Leetcode-backtracking题目总结-蒲公英云

Leetcode-backtracking题目总结

桃扇骨 2023-07-09 07:26 100阅读 0赞

Leetcode-78. Subsets （全组合问题）

Given a set of distinct integers, nums, return all possible subsets (the power set).

Note: The solution set must not contain duplicate subsets.

Input: nums = [1,2,3] Output:[[3],[1],[2],[1,2,3],[1,3],[2,3],[1,2],[]]

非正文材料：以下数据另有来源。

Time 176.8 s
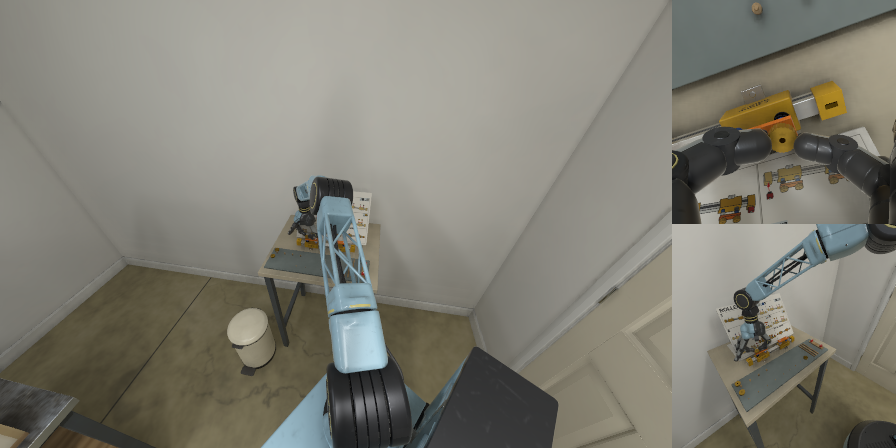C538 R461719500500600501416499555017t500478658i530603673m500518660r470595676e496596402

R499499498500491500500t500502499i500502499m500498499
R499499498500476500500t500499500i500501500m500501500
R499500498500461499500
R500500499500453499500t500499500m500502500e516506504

public List<List<Integer>> subsets(int[] nums) {
    List<List<Integer>> list = new ArrayList<>();
    Arrays.sort(nums);
    backtrack(list, new ArrayList<>(), nums, 0);
    return list;
}
private void backtrack(List<List<Integer>> list , List<Integer> tempList, int [] nums, int start){
    list.add(new ArrayList<>(tempList));
    for(int i = start; i < nums.length; i++){
        tempList.add(nums[i]);
        backtrack(list, tempList, nums, i + 1);
        tempList.remove(tempList.size() - 1);
    }
}

如果是全排列问题：

public List<List<Integer>> fullsubsets(int[] nums) {
    List<List<Integer>> list = new ArrayList<>();
    Arrays.sort(nums);
    backtrack(list, new ArrayList<>(), nums);
    return list;
}
private void backtrack(List<List<Integer>> list , List<Integer> tempList, int [] nums){
    if(tempList.size() == nums.length){
        list.add(new ArrayList<>(tempList));
        return;
    }    
    for(int i = 0; i < nums.length; i++){
        if(!tempList.contains(nums[i])){
            tempList.add(nums[i]);
            backtrack(list, tempList, nums);
            tempList.remove(tempList.size() - 1);
        }
    }
}

Leecode-79. Word Search

Given a 2D board and a word, find if the word exists in the grid.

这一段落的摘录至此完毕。